Monitoring OpenObserve: From Infrastructure Health to Internal Metrics



Monitoring is at the core of running reliable and performant systems and OpenObserve (O2) is no exception. Whether you’re running O2 as a single node or a multi-node cluster in Kubernetes, tracking both infrastructure-level health metrics and internal OpenObserve metrics ensures optimal performance and quick root cause analysis.
OpenObserve exposes Prometheus-compatible metrics that provide deep visibility into ingestion, querying, and storage processes. However, system-level monitoring (CPU, memory, disk, and network) forms the foundation of any healthy observability stack.
In this blog, we’ll cover both aspects:
Before diving into OpenObserve’s internal telemetry, it’s essential to establish baseline monitoring for the systems and environments hosting it.
Metrics such as CPU usage, memory utilization, disk consumption, and network throughput are essential to ensure that OpenObserve nodes (ingesters, queriers, compactors, etc.) are healthy and not resource constrained. These metrics are typically gathered using exporters like node_exporter, kube-state-metrics, or cAdvisor.
For users running O2 in Kubernetes or Linux environments, deploying the OpenObserve Collector is the easiest way to get started.
The O2 Collector is a pre-packaged OpenTelemetry Collector that comes with built-in receivers for common system-level metrics sources.
You can find setup instructions for the O2 Collector under the Datasources UI in OpenObserve.

Example: Network Bandwidth Monitoring for Queriers
Once system metrics are flowing into OpenObserve, you can query and visualize them using familiar PromQL-style syntax.
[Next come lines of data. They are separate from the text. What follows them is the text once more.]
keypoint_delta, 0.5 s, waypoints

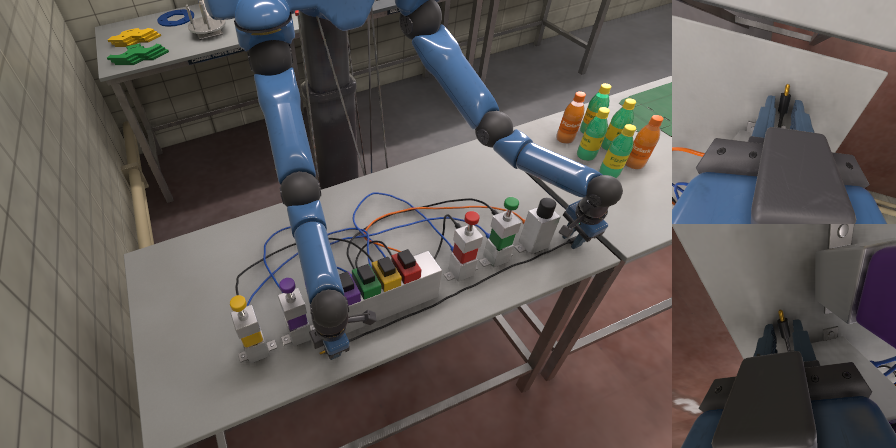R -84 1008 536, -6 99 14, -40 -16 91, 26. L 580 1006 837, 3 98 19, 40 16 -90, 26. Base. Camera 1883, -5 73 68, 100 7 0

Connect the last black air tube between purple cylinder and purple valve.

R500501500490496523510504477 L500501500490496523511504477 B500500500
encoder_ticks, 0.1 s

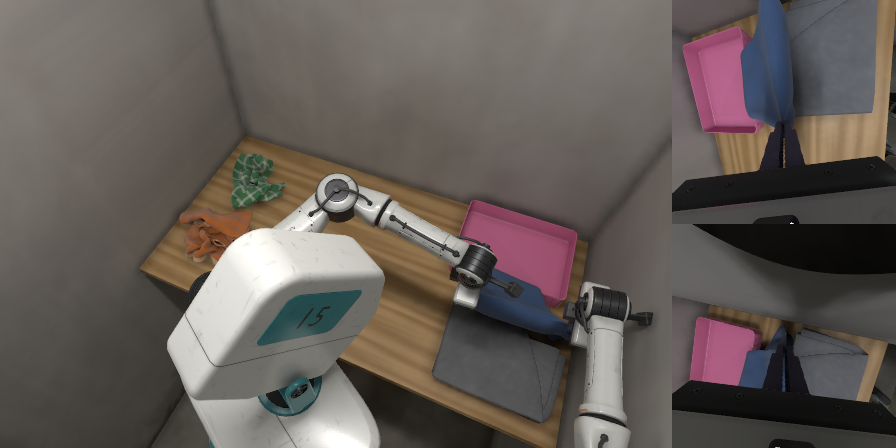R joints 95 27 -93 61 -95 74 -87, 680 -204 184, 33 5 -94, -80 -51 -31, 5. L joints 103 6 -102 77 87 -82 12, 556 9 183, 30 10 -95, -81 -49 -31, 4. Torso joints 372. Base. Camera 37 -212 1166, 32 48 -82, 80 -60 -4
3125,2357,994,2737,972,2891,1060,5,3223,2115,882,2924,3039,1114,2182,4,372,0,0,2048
For instance, to monitor network receive bandwidth for queriers:

This query helps identify if your querier nodes are experiencing high inbound network load.
irate(k8s_pod_network_io{
direction="receive",
k8s_cluster="$k8s_cluster",
k8s_namespace_name="$k8s_namespace_name",
k8s_pod_name=~".*querier.*"
}[5m])
Similar queries can be created for CPU, memory, and disk usage for different OpenObserve components.
Ex: Memory Utilization (From Requests) for Ingester pods
k8s_pod_memory_request_utilization{k8s_cluster="$k8s_cluster", k8s_namespace_name="$k8s_namespace_name", k8s_pod_name=~".*ingester.*"}

After establishing system monitoring, the next step is to collect OpenObserve’s internal metrics which provide detailed insights into ingestion, query performance, WAL usage, compaction, and more.
These are exposed in Prometheus format at the /metrics endpoint on every OpenObserve instance.
These metrics help you track ingestion throughput, query cache performance, WAL behavior, and other internal health indicators.
Below are a few representative metrics from OpenObserve’s /metrics endpoint:
| Component | Metric Name | Type | Description |
| http | http_incoming_requests | Counter | Counts total incoming HTTP requests by endpoint and status. |
| ingester | ingest_records | Counter | Number of records ingested per stream. |
| ingester | ingest_wal_used_bytes | Gauge | Current Write-Ahead Log size in bytes. |
| querier | query_memory_cache_used_bytes | Gauge | Bytes used in memory cache for queries. |
| compactor | compact_pending_jobs | Gauge | Current pending compaction jobs. |
| storage | storage_write_bytes | Counter | Total bytes written to storage. |
For the complete list of available metrics, refer to the official documentation: OpenObserve Internal Metrics
The following steps demonstrate how to collect OpenObserve’s internal metrics and visualize them in your own OpenObserve instance using the OpenTelemetry Collector.
Before you begin, ensure you have:
The default OpenTelemetry Collector does not include all receivers for instance, specialized ones like Prometheus or Kafka. Hence, we’ll use the OpenTelemetry Collector Contrib build.
v0.115.1 with the latest version number: curl --proto '=https' --tlsv1.2 -fOL https://github.com/open-telemetry/opentelemetry-collector-releases/releases/download/v0.115.1/otelcol-contrib_0.115.1_darwin_arm64.tar.gz
tar -xvf otelcol-contrib_0.115.1_darwin_arm64.tar.gz
sudo mv otelcol-contrib /usr/local/bin/
otelcol-contrib --version
Create a configuration file named otel-collector-config.yaml.
This file tells the collector how to scrape OpenObserve’s internal metrics and forward them to your OpenObserve instance.
receivers:
prometheus:
config:
scrape_configs:
- job_name: 'o2-metrics'
scrape_interval: 5s
metrics_path: /metrics
static_configs:
- targets: ['host:port']
processors:
batch:
send_batch_size: 10000
timeout: 10s
exporters:
otlphttp/openobserve:
endpoint: YOUR_API_ENDPOINT
headers:
Authorization: Basic YOUR_AUTH_TOKEN
stream-name: default
service:
pipelines:
metrics:
receivers: [prometheus]
processors: [batch]
exporters: [otlphttp/openobserve]
The targets list should contain host:portpair.
Exporters: Replace YOUR_API_ENDPOINT and YOUR_AUTH_TOKEN with your OpenObserve credentials (find them in your Data Sources -> Custom - > Metrics -> OTEL Collector).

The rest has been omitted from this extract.